È dalla povertà cristianamente intesa, e quindi fatta anche di sobrietà e di parsimonia di possesso, che nasce l’autentica libertà. Il nodo problematico che presentano questa volta a Gesù è una disputa su un’eredità, disputa che vuol coprire in realtà comportamenti di bramosia e cupidigia di possesso. Gesù ovviamente non può essere interessato a questi problemi apparentemente giuridici, ma in realtà cupidinosi.. E lo fa notare con il realismo della vita, parlando dell’arricchito che fa costruire grandi silos per le granaglie accumulate, dicendo poi a se stesso: “Adesso mangia, bevi e datti alla pazza gioia”. Senonché quella stessa notte morì. E tutto il tesoro accumulato a che è servito? Giustamente Gesù conclude: “Così succederà a chi accumula tesori per sé, ma non arricchisce davanti a Dio”. Con la morte, infatti, si lascia tutto, assolutamente tutto: conti in banca, palazzi, quote azionarie ecc., che dinanzi a Dio sarebbero valsi a qualcosa se fossero stati divisi con i poveri o usati a fin di bene. Così serviranno solo agli scialacquatori.

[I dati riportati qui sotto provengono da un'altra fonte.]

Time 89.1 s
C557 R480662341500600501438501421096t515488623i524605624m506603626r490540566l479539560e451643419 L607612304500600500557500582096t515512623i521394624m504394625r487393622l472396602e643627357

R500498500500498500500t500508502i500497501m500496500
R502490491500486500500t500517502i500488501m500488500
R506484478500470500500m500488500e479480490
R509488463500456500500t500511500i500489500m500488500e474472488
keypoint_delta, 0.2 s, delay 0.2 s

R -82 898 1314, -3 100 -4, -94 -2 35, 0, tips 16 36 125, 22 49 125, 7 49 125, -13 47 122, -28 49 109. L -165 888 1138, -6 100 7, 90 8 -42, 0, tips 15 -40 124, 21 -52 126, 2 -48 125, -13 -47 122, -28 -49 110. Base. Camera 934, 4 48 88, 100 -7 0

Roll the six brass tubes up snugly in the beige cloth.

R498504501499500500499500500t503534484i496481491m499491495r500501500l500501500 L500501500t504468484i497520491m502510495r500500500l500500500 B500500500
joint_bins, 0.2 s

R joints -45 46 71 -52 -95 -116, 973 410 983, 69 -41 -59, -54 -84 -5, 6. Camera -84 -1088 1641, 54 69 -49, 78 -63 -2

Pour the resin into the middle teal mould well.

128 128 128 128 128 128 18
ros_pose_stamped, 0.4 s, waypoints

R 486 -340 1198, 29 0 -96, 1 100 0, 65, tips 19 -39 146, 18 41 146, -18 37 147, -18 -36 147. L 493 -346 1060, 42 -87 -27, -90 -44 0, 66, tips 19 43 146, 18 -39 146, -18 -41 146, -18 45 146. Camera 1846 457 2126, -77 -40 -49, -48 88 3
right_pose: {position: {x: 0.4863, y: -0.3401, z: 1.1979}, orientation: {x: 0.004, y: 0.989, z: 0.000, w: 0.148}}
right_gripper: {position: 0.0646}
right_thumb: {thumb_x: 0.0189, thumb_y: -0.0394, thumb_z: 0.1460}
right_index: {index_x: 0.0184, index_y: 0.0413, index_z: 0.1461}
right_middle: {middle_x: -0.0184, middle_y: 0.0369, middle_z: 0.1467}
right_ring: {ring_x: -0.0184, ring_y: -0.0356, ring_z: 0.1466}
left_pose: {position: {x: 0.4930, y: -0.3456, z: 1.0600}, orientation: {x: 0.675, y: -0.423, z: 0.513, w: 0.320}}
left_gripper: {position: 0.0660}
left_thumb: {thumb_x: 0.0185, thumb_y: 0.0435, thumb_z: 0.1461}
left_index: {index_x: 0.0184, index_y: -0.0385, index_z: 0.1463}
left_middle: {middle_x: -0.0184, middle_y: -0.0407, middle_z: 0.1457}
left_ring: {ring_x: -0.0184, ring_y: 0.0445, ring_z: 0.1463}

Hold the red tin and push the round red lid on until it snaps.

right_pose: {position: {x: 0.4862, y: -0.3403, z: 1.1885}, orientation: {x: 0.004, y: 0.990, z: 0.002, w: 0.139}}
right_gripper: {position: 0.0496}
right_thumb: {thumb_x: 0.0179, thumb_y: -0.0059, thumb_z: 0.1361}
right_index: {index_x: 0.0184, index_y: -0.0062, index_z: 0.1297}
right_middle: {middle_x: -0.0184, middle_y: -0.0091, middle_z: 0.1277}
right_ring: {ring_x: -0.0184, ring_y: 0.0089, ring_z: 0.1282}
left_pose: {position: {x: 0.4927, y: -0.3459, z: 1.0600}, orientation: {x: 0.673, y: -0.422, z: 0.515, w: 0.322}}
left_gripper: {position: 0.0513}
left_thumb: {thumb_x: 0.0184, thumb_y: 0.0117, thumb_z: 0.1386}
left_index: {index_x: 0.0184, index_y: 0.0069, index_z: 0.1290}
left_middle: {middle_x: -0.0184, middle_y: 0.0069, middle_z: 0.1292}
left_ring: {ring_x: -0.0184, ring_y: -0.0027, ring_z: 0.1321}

Gesù invece ci invita ad investire le ricchezze, anche legittimamente accumulate nella banca del cielo: non solo sono più sicure, ma “fruttano” di più (Mt 19,21). Si rilegga con attenzione, a questo proposito, il libro del Qohelet, che solitamente tutti giudicano come riflessioni d’un pessimista! Eppure non è così, trattandosi solo d’un realista che, semmai, non sembra conoscere le buone regole di società. Potremmo anche scorrere il Salmo sapienziale n. 49: “Periranno insieme lo stolto e l’insensato, e lasceranno ad altri le loro ricchezze. Non temere se un uomo arricchisce, se aumenta la gloria della sua casa: quando muore, infatti, con sé non porta nulla, ma scende con lui la sua gloria. Nella prosperità l’uomo non comprende, è simile alle bestie che muoiono”.
Queste riflessioni semplicissime sono un po’ troppo crude per la nostra sensibilità; ma c’è bisogno anche di questi scossoni, che peraltro Gesù stesso ha fatto più volte, per richiamarci a vita più seria. Anche il Siracide biblico ci ricorda realisticamente: Memorare novissima tua et non peccabis, “In ogni cosa pensa al tuo ultimo destino, e non sceglierai il male” (Sir 7,36). In talune chiese medievali sulla parete di controfacciata sono raffigurati proprio i “novissimi” (morte, giudizio, inferno, paradiso, cioè le ultimissime faccende da sbrigare nel nostro passaggio al cielo di Dio). E questa era una scelta pedagogica molto importante della Chiesa, per ricordare ad ogni cristiano il fine e la fine della sua esistenza terrena.